Disclosure: I design Duet electronics and work on RepRapFirmware, [duet3d.com].

I don't know if this has been addressed yet, or if I could just find it in the code, but I have a few questions as I was getting ready to implement this. I just wrote a delta simulator. I took the inverse kinematics directly out of repetier, and modified the forward kinematics from the Steve Graves doc, but I modified it to take the error corrections repetier offers. Which leads into my first question. Why 7 factor? I'm not familiar with firmwares other than marlin and repetier. Marlin didn't seem to offer as much as repetier in a lot of things (I have a Cartesian that originally used marlin, not a delta, so I can't be totally sure) but repetier, including endstops, includes 12 points. Moreover, I'd expect it to be a factor of 3 since pretty much everything can be done on a per tower basis (delta axis basis?). Did you have 3, 3, and 1 like steps/mm?

Second, have you measured X/Y positioning accuracy. I had been thinking to myself, why hasn't anyone done this already? Damnit, I don't want to work! Then I saw your post....then I thought, wait, chances are if Z is off, X and Y probably suffer as well. So I added the ability to plot X, Y, XY, and XYZ error lengths to my sim, and sure enough, X and Y errors are similar to z errors in terms of range of errors (they are in different locations, its not like the plots look identical).

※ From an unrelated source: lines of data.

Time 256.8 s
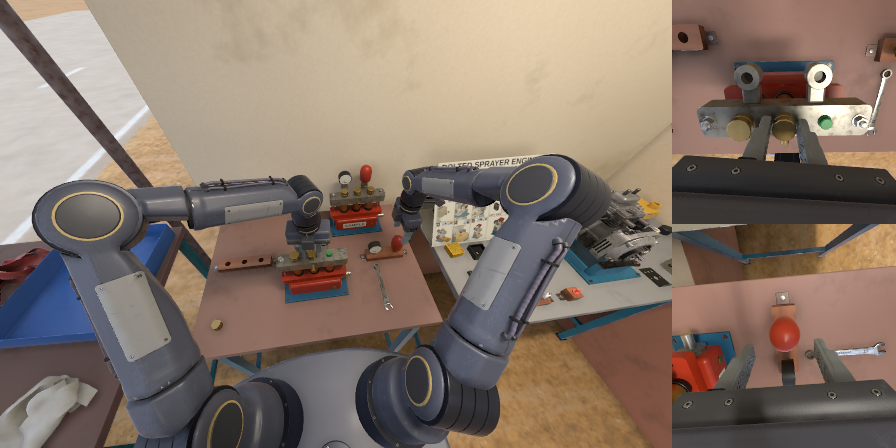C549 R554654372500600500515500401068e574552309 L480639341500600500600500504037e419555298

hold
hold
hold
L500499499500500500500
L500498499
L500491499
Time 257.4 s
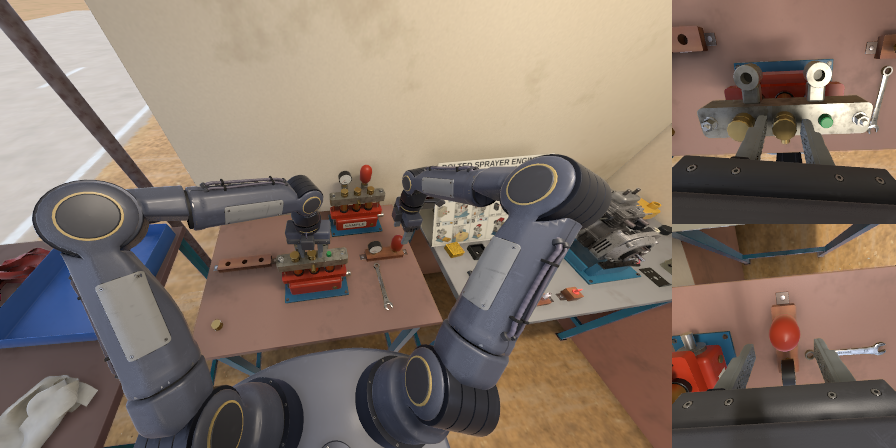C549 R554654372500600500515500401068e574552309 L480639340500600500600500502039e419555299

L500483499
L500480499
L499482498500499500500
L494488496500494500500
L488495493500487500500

I'm at the point where I was going to add a least squares solver to my sim and see what it got for parameters compared to the original parameters. I'm thinking getting all 12 points in there is going to be a massive undertaking....so complex just keeping my head around it will be tough at best. But if I have my "ideal" printer, my "real" printer with inaccuracies, and a least squared fit for the parameters, I can see exactly how far off the error terms are, and how close to following the surface the print head will be, as well as positional accuracy. If it's too much for the firmware, so be it! I'll calculate on the PC! All I need is to be able to send it back to the firmware somehow (either manually and recompile, or send it to the EEPROM depending on the printer). Its always nice if the printer can do it by itself.....and I may add a "coprocessor" and hand optimize a solver for a cortex M4 (think arduino teensy) which has DSP extensions....that or just have some real fun and hook a DSP up over SPI/I2C, or even more nuts, try my hand with FPGAs.....but now I'm just getting ridiculous!

BTW....Once I get my sim cleaned up a bit more, I'll be happy to release it. Its C++/ASM/QT (I just can't bring myself to do vector processing with a scalar processor when SIMD units are there). I despise AT&T ASM though, so for Linux I might just have to either use intrinsics and C, or just go scalar...but other than that issue, it should work windows, Linux, OSX, and any platform that supports QT Its still *very* rough. I put it together in 2 days...so you can imagine stuffs missing. (like the file menu doesn't do anything yet )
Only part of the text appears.